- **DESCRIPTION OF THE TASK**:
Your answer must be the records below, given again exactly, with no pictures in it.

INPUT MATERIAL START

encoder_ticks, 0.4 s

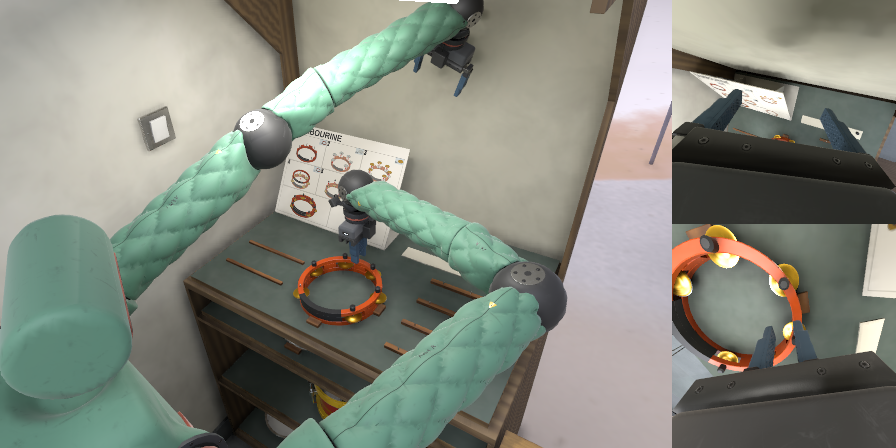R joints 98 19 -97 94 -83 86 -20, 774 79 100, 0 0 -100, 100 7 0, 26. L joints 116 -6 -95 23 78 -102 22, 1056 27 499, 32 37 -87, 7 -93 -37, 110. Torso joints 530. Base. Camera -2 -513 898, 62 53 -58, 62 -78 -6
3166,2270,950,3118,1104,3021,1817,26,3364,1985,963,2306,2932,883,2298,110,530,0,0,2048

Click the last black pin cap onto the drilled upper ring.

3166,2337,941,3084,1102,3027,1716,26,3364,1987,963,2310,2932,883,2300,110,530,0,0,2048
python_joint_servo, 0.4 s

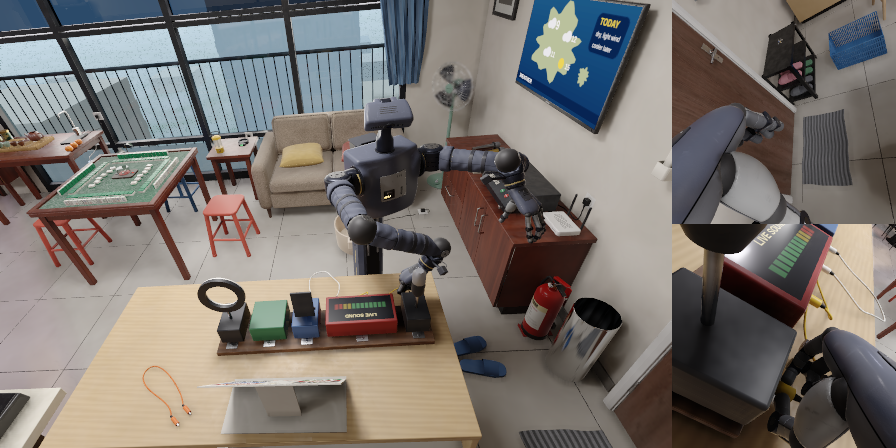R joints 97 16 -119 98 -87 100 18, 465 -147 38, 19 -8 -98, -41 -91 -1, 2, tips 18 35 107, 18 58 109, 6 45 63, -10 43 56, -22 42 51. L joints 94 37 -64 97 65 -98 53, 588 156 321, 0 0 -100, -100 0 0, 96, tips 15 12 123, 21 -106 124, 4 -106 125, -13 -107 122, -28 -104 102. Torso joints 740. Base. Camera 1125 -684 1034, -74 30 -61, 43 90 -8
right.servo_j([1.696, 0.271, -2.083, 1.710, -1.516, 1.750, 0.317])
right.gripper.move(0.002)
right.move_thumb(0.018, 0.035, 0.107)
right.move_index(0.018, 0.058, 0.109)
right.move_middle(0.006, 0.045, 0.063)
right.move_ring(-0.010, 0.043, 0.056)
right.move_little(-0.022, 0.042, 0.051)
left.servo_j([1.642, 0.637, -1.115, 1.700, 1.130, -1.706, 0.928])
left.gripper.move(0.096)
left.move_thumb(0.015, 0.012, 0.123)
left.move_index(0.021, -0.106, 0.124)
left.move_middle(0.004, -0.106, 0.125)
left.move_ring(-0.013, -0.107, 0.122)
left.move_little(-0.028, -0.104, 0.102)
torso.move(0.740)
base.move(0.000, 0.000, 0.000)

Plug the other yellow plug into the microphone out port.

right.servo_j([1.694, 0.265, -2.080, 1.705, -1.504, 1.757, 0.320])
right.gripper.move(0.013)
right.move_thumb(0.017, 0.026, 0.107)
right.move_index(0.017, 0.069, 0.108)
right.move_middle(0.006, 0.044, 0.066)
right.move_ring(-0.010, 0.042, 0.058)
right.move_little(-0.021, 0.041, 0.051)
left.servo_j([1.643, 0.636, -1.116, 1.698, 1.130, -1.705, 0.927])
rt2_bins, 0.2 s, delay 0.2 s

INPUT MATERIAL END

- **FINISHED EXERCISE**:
encoder_ticks, 0.4 s

R joints 98 19 -97 94 -83 86 -20, 774 79 100, 0 0 -100, 100 7 0, 26. L joints 116 -6 -95 23 78 -102 22, 1056 27 499, 32 37 -87, 7 -93 -37, 110. Torso joints 530. Base. Camera -2 -513 898, 62 53 -58, 62 -78 -6
3166,2270,950,3118,1104,3021,1817,26,3364,1985,963,2306,2932,883,2298,110,530,0,0,2048

Click the last black pin cap onto the drilled upper ring.

3166,2337,941,3084,1102,3027,1716,26,3364,1987,963,2310,2932,883,2300,110,530,0,0,2048
python_joint_servo, 0.4 s

R joints 97 16 -119 98 -87 100 18, 465 -147 38, 19 -8 -98, -41 -91 -1, 2, tips 18 35 107, 18 58 109, 6 45 63, -10 43 56, -22 42 51. L joints 94 37 -64 97 65 -98 53, 588 156 321, 0 0 -100, -100 0 0, 96, tips 15 12 123, 21 -106 124, 4 -106 125, -13 -107 122, -28 -104 102. Torso joints 740. Base. Camera 1125 -684 1034, -74 30 -61, 43 90 -8
right.servo_j([1.696, 0.271, -2.083, 1.710, -1.516, 1.750, 0.317])
right.gripper.move(0.002)
right.move_thumb(0.018, 0.035, 0.107)
right.move_index(0.018, 0.058, 0.109)
right.move_middle(0.006, 0.045, 0.063)
right.move_ring(-0.010, 0.043, 0.056)
right.move_little(-0.022, 0.042, 0.051)
left.servo_j([1.642, 0.637, -1.115, 1.700, 1.130, -1.706, 0.928])
left.gripper.move(0.096)
left.move_thumb(0.015, 0.012, 0.123)
left.move_index(0.021, -0.106, 0.124)
left.move_middle(0.004, -0.106, 0.125)
left.move_ring(-0.013, -0.107, 0.122)
left.move_little(-0.028, -0.104, 0.102)
torso.move(0.740)
base.move(0.000, 0.000, 0.000)

Plug the other yellow plug into the microphone out port.

right.servo_j([1.694, 0.265, -2.080, 1.705, -1.504, 1.757, 0.320])
right.gripper.move(0.013)
right.move_thumb(0.017, 0.026, 0.107)
right.move_index(0.017, 0.069, 0.108)
right.move_middle(0.006, 0.044, 0.066)
right.move_ring(-0.010, 0.042, 0.058)
right.move_little(-0.021, 0.041, 0.051)
left.servo_j([1.643, 0.636, -1.116, 1.698, 1.130, -1.705, 0.927])
rt2_bins, 0.2 s, delay 0.2 s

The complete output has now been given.